Meizodon

Scientific classification
- Kingdom: Animalia
- Phylum: Chordata
- Class: Reptilia
- Order: Squamata
- Suborder: Serpentes
- Family: Colubridae
- Subfamily: Colubrinae
- Genus: Meizodon Fischer, 1856
- Species: Five recognized species, see article.

= Meizodon =

Genus of snakes

Meizodon is a genus of snakes in the subfamily Colubrinae of the family Colubridae.

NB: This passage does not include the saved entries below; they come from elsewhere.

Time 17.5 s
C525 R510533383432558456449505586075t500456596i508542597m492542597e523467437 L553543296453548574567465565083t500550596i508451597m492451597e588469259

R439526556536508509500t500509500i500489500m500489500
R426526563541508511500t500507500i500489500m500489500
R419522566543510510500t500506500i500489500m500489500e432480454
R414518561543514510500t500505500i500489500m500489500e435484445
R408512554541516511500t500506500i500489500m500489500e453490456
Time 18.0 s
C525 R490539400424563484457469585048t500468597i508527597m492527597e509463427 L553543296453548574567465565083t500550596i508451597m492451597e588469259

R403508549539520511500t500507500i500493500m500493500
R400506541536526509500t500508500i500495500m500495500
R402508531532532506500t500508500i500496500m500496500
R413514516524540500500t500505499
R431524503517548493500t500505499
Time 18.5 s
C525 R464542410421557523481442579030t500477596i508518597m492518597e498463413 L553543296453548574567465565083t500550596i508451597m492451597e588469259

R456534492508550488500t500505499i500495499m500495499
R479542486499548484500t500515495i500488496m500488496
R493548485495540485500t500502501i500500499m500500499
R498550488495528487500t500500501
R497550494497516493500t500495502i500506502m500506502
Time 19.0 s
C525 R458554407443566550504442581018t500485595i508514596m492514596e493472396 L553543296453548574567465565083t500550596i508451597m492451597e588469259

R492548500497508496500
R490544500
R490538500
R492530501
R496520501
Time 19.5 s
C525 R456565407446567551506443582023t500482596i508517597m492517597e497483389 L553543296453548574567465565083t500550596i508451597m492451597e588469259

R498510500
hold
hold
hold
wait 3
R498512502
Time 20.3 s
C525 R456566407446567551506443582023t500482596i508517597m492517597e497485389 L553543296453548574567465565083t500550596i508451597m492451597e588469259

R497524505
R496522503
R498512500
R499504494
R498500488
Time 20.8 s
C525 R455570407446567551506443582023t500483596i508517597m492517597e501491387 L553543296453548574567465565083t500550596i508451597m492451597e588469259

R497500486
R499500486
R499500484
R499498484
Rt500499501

The genus Meizodon contains five species, all of which are poorly known and are endemic to Sub-Saharan Africa.

==Species list==
- Meizodon coronatus (Schlegel, 1837) – western crowned snake
- Meizodon krameri Schätti, 1985 – Tana Delta smooth snake
- Meizodon plumbiceps (Boettger, 1893) – black-headed smooth snake
- Meizodon regularis Fischer, 1856 – eastern crowned smooth snake
- Meizodon semiornatus (W. Peters, 1854) – semiornate smooth snake, semiornate snake

Nota bene: A binomial authority in parentheses indicates that the species was originally described in a genus other than Meizodon.

==Etymology==
The specific name, krameri, is in honor of Swiss herpetologist Eugen Kramer (1921–2004).